Looking at the audience's joking praises, Wu Lei bared his big teeth and laughed happily.

"Brother Yi, why do you want me?"

He asked Li Yi, slapped his chest: "I'm busy now!"

Seeing that he took the initiative to find work, Li Yi was not polite and ordered: "Go and help me wash the coriander and take it over. Remember not to remove the roots! Wash the roots and shake more water after washing them before taking them over."

"Okay!"

Wu Lei turned around to wash coriander, while Liu Yifei held the bowl, soaked her thumb in the bowl, and walked over.

Seeing her, Li Yi smiled and said, "You can rest for a while! You don't need you for the time being."

"good."

Liu Yifei responded, but did not leave. Instead, she stood aside and looked at the oil in the pot and asked, "What are you going to fry?"

"Make oil."

Li Yi explained casually.

“What is feed oil?”

Liu Yifei was very curious: "What is the difference between it and cooking wine?"

"The oil is the oil fryed with spices, which is more fragrant than ordinary oil."

Li Yi smiled and said, "On ordinary home cooking, you can't make the taste of a restaurant outside because many dishes in the restaurant use cooking oil."

"There's still this?"

Liu Yifei was surprised: "No wonder the oily vegetables I fried myself are not as delicious as the restaurant!"
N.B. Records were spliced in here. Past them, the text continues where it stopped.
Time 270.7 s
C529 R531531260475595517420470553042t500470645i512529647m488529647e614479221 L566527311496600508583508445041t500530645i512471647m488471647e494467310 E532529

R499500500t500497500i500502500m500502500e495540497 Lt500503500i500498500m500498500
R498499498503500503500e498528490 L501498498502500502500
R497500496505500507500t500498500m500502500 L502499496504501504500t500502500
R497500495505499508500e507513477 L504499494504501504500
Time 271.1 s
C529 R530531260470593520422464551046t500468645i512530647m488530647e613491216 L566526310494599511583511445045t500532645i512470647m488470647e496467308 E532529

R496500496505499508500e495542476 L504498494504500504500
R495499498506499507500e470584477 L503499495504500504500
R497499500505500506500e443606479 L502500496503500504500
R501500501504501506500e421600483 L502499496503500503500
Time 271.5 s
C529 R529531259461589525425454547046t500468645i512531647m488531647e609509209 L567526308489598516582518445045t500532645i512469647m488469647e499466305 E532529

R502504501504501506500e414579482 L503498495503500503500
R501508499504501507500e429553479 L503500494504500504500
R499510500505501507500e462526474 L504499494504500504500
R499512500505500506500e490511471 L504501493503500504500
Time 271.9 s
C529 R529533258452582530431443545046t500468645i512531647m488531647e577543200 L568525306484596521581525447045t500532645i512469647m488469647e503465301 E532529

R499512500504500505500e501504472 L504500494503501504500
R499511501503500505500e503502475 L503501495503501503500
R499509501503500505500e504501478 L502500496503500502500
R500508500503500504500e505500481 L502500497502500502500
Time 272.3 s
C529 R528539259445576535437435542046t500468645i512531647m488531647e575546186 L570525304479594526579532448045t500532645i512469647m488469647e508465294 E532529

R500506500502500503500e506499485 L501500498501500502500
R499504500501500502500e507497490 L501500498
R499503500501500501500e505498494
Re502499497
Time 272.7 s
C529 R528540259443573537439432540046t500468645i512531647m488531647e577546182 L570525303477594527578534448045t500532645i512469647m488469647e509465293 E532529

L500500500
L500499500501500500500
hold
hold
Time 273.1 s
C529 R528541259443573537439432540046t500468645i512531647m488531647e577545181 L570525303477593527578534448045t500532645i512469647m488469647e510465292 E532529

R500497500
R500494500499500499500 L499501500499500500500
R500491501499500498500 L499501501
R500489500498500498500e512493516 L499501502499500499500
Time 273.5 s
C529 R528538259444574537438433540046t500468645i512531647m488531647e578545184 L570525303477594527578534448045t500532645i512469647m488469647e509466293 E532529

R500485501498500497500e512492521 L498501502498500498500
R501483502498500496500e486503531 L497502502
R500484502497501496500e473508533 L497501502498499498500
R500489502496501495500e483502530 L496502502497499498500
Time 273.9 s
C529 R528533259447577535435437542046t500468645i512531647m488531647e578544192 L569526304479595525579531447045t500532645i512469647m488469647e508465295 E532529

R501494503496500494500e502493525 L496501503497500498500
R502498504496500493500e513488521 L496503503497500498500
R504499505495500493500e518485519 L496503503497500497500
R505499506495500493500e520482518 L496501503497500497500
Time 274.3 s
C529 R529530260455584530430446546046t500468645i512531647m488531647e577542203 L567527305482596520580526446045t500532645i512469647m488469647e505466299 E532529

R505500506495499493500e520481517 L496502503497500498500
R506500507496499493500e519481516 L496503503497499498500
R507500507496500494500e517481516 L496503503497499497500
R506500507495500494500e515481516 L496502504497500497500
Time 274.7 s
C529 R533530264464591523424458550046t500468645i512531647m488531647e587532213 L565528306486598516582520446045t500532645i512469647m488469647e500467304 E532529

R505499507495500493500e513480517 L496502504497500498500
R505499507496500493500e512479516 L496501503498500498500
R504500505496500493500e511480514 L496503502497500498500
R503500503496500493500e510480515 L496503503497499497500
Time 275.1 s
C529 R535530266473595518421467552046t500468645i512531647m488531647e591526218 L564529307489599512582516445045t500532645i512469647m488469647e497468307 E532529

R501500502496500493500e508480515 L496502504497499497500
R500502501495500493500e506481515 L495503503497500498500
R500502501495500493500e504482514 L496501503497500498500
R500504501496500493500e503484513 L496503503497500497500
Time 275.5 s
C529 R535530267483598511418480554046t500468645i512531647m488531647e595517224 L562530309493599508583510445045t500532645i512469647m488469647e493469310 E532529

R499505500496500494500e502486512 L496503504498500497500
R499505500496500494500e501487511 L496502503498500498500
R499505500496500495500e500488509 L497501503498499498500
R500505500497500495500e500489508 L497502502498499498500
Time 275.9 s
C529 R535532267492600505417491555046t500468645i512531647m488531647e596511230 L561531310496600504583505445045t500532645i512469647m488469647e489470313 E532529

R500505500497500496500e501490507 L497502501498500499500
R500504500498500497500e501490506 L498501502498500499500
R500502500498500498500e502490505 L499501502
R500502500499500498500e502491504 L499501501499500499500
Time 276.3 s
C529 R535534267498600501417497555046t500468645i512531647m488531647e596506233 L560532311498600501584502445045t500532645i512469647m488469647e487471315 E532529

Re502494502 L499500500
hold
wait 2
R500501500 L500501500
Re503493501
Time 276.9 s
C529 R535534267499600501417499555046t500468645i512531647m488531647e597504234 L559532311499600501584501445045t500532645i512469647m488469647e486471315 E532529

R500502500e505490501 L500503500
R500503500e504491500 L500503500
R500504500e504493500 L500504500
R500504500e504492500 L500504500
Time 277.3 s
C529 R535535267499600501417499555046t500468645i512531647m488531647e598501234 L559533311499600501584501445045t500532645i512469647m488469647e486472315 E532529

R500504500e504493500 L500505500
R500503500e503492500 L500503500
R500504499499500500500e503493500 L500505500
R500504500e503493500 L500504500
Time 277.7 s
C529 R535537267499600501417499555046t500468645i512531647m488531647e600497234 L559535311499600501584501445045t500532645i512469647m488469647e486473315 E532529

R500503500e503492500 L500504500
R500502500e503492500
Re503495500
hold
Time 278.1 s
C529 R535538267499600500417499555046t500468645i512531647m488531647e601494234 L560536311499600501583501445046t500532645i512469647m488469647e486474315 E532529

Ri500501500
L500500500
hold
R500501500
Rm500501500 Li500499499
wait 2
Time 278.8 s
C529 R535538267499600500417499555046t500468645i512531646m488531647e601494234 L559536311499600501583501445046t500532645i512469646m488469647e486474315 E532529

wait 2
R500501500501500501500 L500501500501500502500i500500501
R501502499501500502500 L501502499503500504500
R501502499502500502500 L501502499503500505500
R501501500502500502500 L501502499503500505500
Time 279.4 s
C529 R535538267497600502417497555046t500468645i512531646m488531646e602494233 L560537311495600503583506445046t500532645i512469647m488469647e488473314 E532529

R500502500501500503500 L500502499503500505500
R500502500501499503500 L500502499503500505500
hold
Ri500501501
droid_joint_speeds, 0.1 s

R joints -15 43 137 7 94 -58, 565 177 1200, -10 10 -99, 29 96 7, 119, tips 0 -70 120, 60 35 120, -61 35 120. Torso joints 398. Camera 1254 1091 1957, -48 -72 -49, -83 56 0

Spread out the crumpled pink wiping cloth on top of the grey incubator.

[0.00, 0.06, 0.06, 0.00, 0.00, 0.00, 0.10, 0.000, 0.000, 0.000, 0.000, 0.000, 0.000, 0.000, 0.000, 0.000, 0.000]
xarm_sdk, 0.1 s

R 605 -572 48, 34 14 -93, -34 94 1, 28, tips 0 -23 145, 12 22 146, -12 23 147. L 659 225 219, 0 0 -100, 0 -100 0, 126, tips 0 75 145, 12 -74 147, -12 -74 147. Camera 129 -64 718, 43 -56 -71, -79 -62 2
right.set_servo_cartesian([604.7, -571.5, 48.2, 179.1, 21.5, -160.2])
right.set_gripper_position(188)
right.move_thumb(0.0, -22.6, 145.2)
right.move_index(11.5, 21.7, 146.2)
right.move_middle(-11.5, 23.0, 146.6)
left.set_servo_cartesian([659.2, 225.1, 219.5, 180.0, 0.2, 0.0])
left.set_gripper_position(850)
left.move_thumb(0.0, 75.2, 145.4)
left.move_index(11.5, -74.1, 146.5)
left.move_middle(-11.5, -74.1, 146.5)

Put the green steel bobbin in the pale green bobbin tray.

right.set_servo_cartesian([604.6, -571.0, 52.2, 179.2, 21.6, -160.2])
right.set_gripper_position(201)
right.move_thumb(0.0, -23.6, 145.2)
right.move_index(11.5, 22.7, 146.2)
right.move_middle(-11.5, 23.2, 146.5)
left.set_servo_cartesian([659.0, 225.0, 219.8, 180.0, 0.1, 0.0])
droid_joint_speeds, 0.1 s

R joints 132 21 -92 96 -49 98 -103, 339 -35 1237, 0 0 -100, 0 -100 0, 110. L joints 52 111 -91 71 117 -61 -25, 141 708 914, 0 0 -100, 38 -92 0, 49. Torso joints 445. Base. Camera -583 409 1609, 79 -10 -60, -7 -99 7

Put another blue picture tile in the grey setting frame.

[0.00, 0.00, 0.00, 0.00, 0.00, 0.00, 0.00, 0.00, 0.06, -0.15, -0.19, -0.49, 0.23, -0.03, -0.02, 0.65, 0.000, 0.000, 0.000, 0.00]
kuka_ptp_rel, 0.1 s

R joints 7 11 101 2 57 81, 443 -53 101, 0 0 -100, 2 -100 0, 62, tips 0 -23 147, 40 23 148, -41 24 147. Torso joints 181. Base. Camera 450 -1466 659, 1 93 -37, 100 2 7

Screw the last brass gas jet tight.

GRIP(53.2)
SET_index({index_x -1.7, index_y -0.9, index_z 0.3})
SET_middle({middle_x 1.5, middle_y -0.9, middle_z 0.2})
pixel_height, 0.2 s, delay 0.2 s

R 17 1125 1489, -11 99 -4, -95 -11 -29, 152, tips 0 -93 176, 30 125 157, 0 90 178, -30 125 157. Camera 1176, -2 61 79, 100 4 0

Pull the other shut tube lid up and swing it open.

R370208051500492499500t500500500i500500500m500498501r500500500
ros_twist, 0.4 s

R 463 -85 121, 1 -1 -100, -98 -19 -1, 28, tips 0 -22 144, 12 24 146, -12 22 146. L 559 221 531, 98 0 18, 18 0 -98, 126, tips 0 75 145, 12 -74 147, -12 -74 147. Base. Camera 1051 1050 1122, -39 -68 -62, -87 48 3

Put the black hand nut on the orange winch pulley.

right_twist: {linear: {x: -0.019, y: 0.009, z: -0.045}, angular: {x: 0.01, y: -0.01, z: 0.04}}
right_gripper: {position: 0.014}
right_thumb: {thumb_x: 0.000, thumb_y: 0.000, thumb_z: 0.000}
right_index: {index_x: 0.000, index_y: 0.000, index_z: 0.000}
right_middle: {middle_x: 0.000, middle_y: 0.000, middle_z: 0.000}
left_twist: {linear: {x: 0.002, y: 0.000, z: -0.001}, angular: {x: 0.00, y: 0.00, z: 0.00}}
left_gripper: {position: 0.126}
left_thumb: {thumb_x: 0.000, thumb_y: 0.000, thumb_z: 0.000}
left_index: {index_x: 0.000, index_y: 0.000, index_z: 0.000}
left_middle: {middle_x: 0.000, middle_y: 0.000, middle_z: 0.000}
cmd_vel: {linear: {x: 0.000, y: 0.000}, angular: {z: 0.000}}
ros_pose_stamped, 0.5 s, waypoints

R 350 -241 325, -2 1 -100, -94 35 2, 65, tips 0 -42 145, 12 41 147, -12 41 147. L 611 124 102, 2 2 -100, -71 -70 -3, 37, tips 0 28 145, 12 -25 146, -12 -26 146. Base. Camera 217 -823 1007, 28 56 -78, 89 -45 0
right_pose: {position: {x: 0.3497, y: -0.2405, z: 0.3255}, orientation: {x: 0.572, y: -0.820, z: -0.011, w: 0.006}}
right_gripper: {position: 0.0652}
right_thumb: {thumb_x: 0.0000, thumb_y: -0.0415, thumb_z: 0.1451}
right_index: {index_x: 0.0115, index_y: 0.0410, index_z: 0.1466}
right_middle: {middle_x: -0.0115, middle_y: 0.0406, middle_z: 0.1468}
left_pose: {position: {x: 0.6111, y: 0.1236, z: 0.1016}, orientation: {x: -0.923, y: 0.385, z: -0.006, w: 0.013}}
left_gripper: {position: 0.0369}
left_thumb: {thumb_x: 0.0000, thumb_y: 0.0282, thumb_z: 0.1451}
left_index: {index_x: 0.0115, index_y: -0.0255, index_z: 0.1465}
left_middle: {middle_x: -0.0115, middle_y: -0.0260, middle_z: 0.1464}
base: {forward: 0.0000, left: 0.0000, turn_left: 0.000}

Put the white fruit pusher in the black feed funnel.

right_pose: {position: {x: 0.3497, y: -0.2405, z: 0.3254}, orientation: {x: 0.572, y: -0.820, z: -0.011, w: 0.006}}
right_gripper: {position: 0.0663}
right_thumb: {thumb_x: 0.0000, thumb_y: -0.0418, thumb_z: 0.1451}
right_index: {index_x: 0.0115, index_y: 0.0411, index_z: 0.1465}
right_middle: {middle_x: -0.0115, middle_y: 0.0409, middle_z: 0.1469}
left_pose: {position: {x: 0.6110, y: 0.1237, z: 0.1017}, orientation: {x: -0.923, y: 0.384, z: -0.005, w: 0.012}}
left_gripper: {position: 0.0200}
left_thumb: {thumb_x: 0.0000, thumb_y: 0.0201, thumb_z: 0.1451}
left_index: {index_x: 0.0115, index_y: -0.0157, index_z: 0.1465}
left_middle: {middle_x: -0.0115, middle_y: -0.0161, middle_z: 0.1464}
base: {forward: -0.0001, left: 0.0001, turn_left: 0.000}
“The feed oil is very useful.”

Li Yi smiled and said, "The so-called bright oil and bright oil in the restaurant refers to this cooking oil. When cooking, pour a little before serving. The dish looks good and delicious.

It can also be used when mixing cold dishes. It can have the flavor of spices, but it will not be full of seasoning residue, which will not look beautiful.

When mixing dumpling fillings and bun fillings, you can also use this oil, so the filling tastes very good.”

"dumpling?"

Huang Xiaoming heard the familiar words and pounded the peppers in the stone mortar and smiled: "I love eating dumplings so much. We Qingdao people can eat dumplings at three meals a day!"

"Then you come and see."

Li Yi smiled and said, "I will teach you how to blow it up."